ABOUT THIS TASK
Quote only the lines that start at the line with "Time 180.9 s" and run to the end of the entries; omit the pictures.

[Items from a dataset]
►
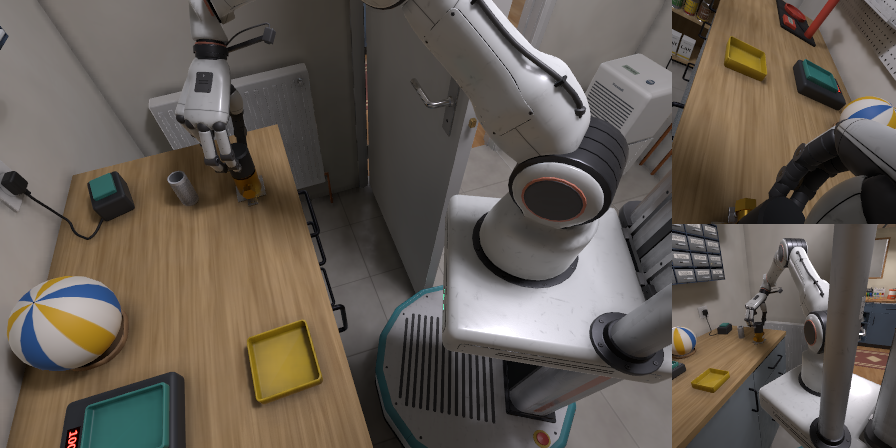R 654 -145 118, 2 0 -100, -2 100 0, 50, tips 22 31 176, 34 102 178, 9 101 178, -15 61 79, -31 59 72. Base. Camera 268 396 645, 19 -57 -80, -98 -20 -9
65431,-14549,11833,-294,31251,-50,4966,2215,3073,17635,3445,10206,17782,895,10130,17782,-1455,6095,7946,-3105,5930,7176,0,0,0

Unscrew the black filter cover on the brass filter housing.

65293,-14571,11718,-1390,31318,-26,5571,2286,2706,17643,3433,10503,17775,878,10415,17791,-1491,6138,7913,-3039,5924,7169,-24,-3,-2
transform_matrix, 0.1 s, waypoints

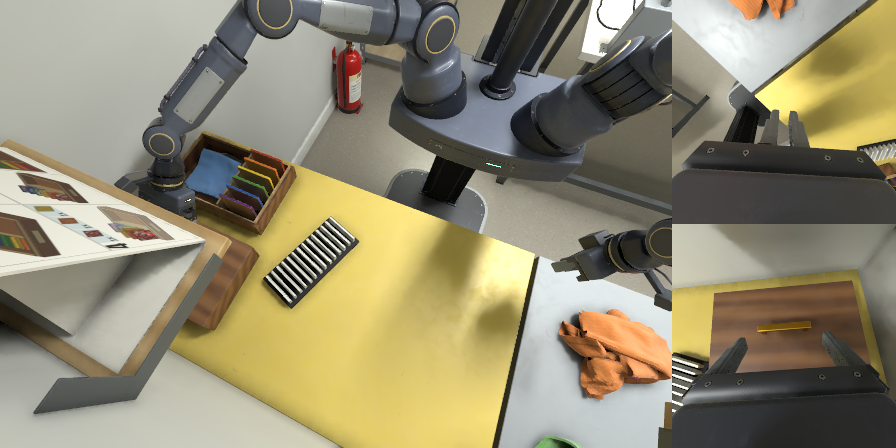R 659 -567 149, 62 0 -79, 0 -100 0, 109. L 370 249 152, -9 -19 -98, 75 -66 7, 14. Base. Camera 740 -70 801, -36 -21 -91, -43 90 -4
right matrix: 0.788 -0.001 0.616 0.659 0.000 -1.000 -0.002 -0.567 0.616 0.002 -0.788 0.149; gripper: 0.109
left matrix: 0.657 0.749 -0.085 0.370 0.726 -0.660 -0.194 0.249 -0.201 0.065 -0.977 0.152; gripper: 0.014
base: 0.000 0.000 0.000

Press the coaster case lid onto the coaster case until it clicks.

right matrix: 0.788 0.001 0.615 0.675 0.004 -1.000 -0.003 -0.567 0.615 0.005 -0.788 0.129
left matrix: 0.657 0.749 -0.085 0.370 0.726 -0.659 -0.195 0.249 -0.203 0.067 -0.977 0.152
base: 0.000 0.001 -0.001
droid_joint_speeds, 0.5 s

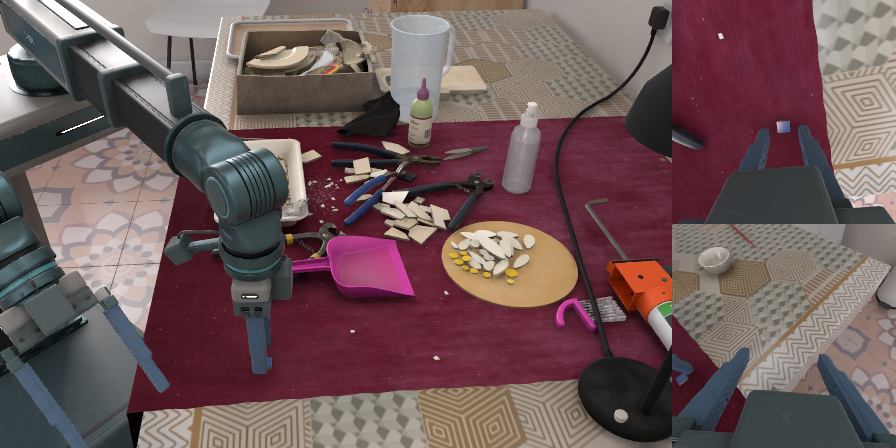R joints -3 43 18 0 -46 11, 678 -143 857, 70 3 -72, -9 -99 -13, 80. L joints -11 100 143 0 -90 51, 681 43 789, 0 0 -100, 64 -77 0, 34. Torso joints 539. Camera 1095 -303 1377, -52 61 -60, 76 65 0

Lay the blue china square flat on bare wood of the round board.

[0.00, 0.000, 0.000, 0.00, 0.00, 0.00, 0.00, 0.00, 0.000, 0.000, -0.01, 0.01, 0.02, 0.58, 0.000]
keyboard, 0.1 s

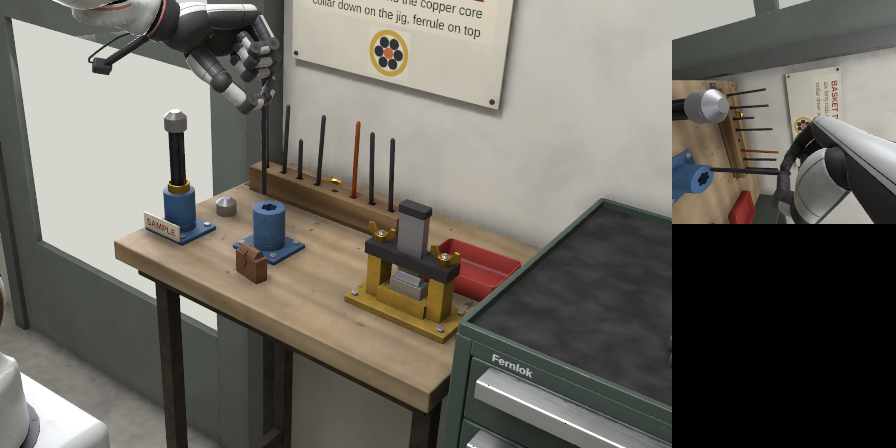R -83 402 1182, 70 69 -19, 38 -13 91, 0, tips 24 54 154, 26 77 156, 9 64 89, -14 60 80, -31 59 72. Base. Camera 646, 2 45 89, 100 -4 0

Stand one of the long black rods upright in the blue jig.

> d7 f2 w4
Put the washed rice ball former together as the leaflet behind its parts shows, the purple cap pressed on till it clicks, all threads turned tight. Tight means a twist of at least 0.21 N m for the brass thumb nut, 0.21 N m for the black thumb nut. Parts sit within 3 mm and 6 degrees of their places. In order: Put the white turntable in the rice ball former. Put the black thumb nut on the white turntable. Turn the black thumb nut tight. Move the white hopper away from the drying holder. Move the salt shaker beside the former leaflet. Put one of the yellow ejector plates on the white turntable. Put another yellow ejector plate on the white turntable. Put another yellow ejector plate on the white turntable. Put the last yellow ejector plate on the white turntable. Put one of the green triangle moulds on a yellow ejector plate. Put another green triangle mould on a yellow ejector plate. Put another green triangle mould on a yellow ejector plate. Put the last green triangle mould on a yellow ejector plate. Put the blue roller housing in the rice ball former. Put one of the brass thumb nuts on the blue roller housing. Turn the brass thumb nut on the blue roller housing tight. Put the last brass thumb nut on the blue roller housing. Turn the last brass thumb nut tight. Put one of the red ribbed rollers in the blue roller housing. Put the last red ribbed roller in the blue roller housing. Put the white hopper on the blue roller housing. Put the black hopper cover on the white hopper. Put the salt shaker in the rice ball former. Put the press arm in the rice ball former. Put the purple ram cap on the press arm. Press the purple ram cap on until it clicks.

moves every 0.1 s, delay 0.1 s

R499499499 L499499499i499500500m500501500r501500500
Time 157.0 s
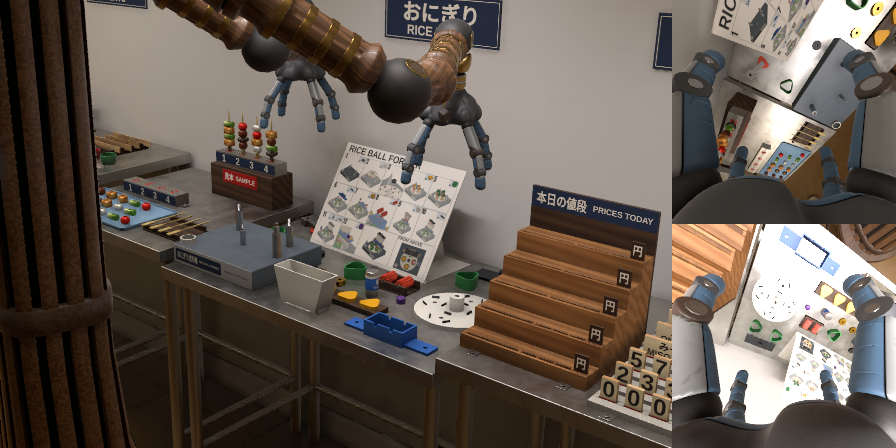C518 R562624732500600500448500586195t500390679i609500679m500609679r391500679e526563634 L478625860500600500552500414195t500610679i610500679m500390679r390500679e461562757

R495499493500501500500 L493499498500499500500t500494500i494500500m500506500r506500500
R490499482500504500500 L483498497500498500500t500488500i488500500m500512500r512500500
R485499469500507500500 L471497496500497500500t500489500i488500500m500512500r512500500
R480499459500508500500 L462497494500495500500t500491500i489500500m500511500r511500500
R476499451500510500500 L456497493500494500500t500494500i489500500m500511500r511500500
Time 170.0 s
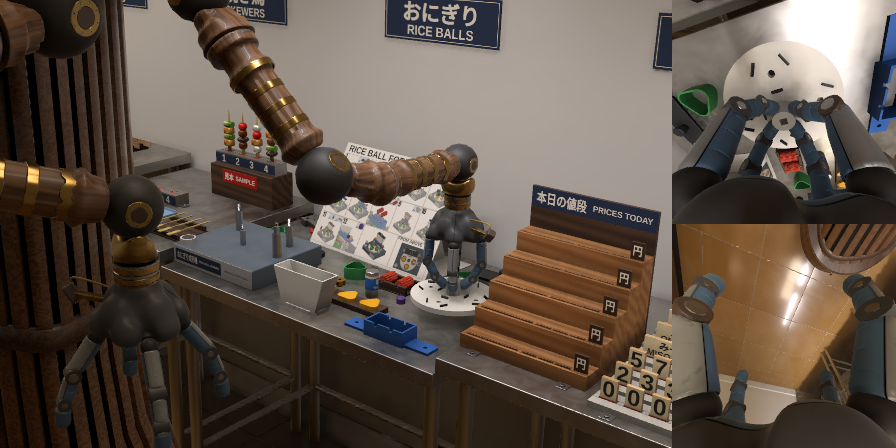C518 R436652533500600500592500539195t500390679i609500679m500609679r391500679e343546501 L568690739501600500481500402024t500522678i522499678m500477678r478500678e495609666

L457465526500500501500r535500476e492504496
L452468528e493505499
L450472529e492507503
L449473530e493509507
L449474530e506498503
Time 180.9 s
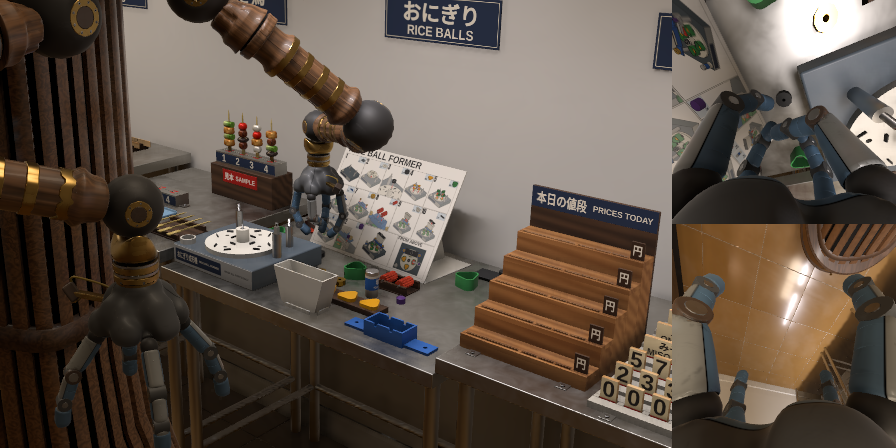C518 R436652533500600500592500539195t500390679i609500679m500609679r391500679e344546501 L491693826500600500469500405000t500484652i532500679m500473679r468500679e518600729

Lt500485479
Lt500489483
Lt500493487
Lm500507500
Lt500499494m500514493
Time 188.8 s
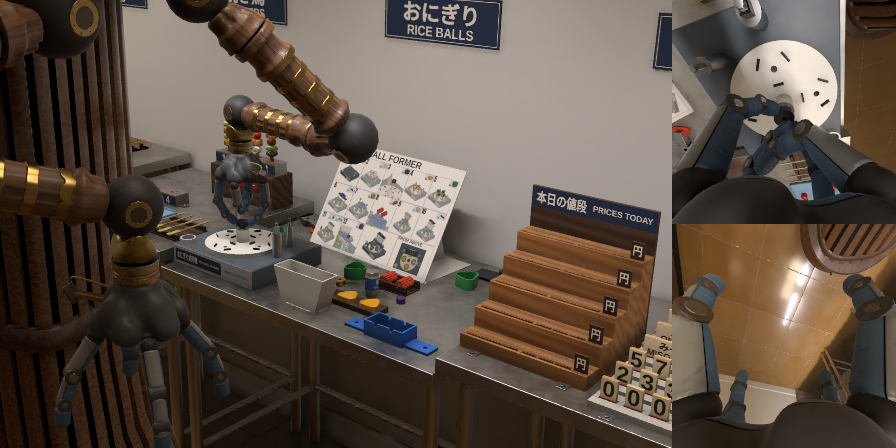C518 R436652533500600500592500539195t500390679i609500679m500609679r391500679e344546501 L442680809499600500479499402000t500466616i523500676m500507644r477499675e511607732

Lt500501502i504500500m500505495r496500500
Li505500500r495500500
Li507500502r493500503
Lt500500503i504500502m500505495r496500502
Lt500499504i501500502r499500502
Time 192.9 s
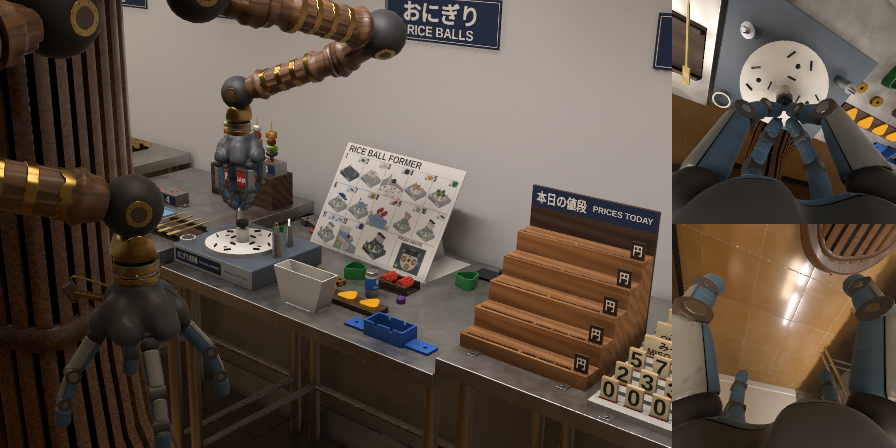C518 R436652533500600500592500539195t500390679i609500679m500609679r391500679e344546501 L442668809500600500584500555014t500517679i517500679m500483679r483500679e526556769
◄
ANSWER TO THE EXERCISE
Time 180.9 s
C518 R436652533500600500592500539195t500390679i609500679m500609679r391500679e344546501 L491693826500600500469500405000t500484652i532500679m500473679r468500679e518600729

Lt500485479
Lt500489483
Lt500493487
Lm500507500
Lt500499494m500514493
Time 188.8 s
C518 R436652533500600500592500539195t500390679i609500679m500609679r391500679e344546501 L442680809499600500479499402000t500466616i523500676m500507644r477499675e511607732

Lt500501502i504500500m500505495r496500500
Li505500500r495500500
Li507500502r493500503
Lt500500503i504500502m500505495r496500502
Lt500499504i501500502r499500502
Time 192.9 s
C518 R436652533500600500592500539195t500390679i609500679m500609679r391500679e344546501 L442668809500600500584500555014t500517679i517500679m500483679r483500679e526556769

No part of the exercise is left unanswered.